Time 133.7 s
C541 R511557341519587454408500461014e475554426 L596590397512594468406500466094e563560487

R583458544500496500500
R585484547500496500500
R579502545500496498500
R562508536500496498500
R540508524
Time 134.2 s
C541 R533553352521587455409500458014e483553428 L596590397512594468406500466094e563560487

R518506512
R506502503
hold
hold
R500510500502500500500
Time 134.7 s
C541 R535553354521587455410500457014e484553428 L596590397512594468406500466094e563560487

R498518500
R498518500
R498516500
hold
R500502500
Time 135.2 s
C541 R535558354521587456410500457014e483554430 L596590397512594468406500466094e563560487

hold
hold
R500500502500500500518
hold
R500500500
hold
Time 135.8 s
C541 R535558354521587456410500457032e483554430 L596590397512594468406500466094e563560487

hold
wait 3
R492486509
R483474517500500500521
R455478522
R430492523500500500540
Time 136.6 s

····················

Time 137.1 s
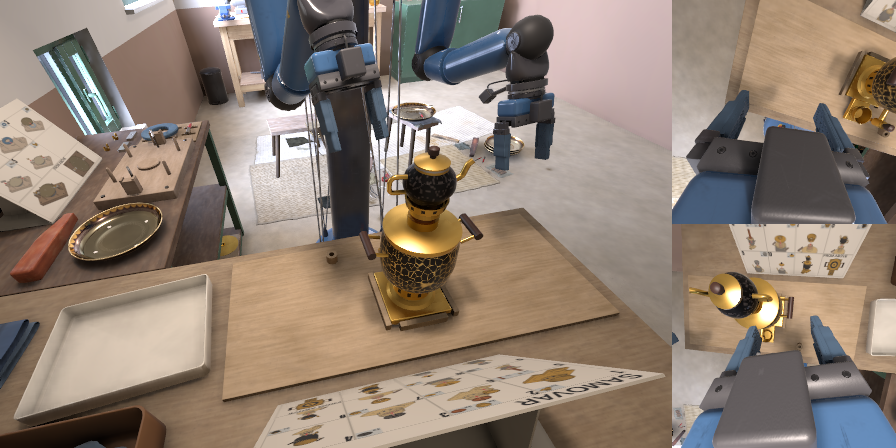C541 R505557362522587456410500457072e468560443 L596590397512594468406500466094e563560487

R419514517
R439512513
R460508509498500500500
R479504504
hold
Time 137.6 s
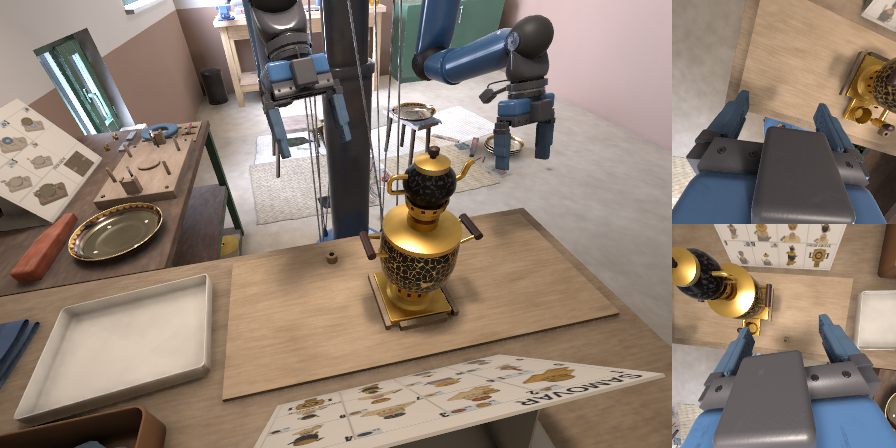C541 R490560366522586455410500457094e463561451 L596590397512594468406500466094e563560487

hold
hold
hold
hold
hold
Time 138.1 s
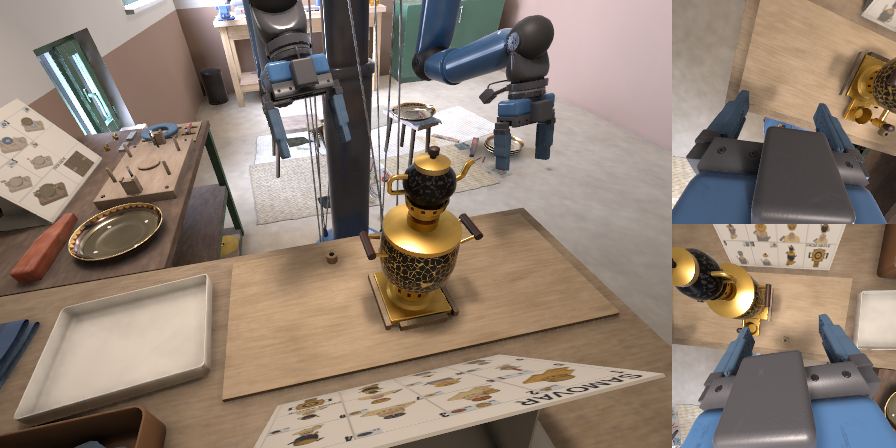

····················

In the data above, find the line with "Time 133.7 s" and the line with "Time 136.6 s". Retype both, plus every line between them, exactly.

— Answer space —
Time 133.7 s
C541 R511557341519587454408500461014e475554426 L596590397512594468406500466094e563560487

R583458544500496500500
R585484547500496500500
R579502545500496498500
R562508536500496498500
R540508524
Time 134.2 s
C541 R533553352521587455409500458014e483553428 L596590397512594468406500466094e563560487

R518506512
R506502503
hold
hold
R500510500502500500500
Time 134.7 s
C541 R535553354521587455410500457014e484553428 L596590397512594468406500466094e563560487

R498518500
R498518500
R498516500
hold
R500502500
Time 135.2 s
C541 R535558354521587456410500457014e483554430 L596590397512594468406500466094e563560487

hold
hold
R500500502500500500518
hold
R500500500
hold
Time 135.8 s
C541 R535558354521587456410500457032e483554430 L596590397512594468406500466094e563560487

hold
wait 3
R492486509
R483474517500500500521
R455478522
R430492523500500500540
Time 136.6 s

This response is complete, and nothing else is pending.